Oggi, ma nel 1861, a Tagliacozzo, in provincia dell'Aquila, scoppiava il dibattito, che durerà per decenni, sulla vera natura di Josè Borjes, fucilato il giorno precedente, 8 dicembre. Generale catalano al servizio di Francesco II di Borbone, era stato catturato a Sante Marie nella cascina Mastroddi di Valle di Luppa e giustiziato come fosse stato un qualsiasi brigante. Il comandante aveva avuto l’arduo e preciso scopo di unificare le bande ribelli presenti nel meridione del Belpaese per tentare di riconquistare il Regno delle due Sicilie e di riconsegnare il trono al re “Franceschiello”.

L’indignazione travalicherà i confini italici e toccherà punte altissime, coinvolgendo pure grandi intellettuali europei come lo scrittore transalpino Victor Hugo che tuonerà contro il sovrano sabaudo Vittorio Emanuele II e le sue rozze maniere di contenere l'ordine pubblico. Lentamente, molto lentamente, Borjes (nella foto, particolare, il busto in pietra bianca eretto a Tagliacozzo in sua memoria proprio nel luogo della scarica di piombo letale) e il suo controverso operato verranno rivalutati.
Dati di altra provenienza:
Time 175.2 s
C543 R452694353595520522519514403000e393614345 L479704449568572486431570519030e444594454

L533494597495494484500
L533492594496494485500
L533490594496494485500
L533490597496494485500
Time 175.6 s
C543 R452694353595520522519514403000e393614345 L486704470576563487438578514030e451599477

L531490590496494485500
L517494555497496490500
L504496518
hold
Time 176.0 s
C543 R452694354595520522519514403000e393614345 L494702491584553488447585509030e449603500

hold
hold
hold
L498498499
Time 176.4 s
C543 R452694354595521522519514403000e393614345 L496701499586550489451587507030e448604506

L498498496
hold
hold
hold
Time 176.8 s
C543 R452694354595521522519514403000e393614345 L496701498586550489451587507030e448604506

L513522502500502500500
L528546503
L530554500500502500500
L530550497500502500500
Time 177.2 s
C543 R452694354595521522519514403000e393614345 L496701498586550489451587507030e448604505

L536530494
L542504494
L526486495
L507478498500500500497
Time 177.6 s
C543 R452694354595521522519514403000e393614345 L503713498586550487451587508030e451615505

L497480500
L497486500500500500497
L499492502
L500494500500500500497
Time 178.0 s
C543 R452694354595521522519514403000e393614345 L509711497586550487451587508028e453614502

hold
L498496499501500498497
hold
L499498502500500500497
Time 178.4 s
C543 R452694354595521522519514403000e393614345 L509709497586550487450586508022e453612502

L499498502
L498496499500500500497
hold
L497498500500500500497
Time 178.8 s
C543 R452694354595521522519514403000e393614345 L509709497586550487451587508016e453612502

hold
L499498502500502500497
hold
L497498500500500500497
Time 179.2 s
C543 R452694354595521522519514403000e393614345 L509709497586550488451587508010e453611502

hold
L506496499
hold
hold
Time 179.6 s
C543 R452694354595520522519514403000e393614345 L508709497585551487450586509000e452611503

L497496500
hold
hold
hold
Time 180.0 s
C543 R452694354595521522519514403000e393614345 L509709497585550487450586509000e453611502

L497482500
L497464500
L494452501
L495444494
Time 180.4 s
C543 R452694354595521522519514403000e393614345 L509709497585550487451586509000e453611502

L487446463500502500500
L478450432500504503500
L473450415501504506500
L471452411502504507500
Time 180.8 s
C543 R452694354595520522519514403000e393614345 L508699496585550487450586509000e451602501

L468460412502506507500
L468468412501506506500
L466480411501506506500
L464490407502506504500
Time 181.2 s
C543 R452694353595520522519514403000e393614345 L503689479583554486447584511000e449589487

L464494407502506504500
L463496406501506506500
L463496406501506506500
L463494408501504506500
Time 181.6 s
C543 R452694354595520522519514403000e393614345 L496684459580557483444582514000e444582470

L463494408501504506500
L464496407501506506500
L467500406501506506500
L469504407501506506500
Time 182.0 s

Conseguentemente la sua figura verrà riconsiderata e associata a quella di un patriota e non più di un bandito. In estrema sintesi verrà reputato dagli addetti ai lavori come una sorta di Giuseppe Garibaldi al contrario. “Don Josè”, come pure veniva chiamato dai legittimisti, sarebbe stato passato per le armi anche per ragioni di bieco interesse economico, avendo con il suo entourage un vero tesoretto. Verosimilmente, infatti, aveva tentato la resa consegnando la sua sciabola d’ordinanza al maggiore Enrico Franchini, comandante del primo battaglione bersaglieri attivo nel Mezzogiorno per la repressione delle insurrezioni anti unitarie, incaricato dell’arresto.

Quest'ultimo, tuttavia, non aveva voluto accettare il gesto pacificatore e aveva indicato la pena capitale da eseguire alla svelta e senza indugio. Il malcapitato iberico era stato evidenziato, anche all'opinione pubblica, quale reo di cospirazione contro il regio esercito tricolore e pure come colpevole di aver patteggiato con il fuggiasco Carmine Crocco, detto “Donatelli”, tra i più temuti insorgenti del comprensorio.

Di più, l’ufficiale piemontese proveniente da Alessandria verrà insignito della medaglia d’oro al valor militare, massimo riconoscimento previsto ancor più di valore in quanto concesso eccezionalmente a vivente, proprio per aver scovato - benché grazie ad una soffiata - e preso Borjes e i suoi 17 fedelissimi, alcuni dei quali di origine spagnola.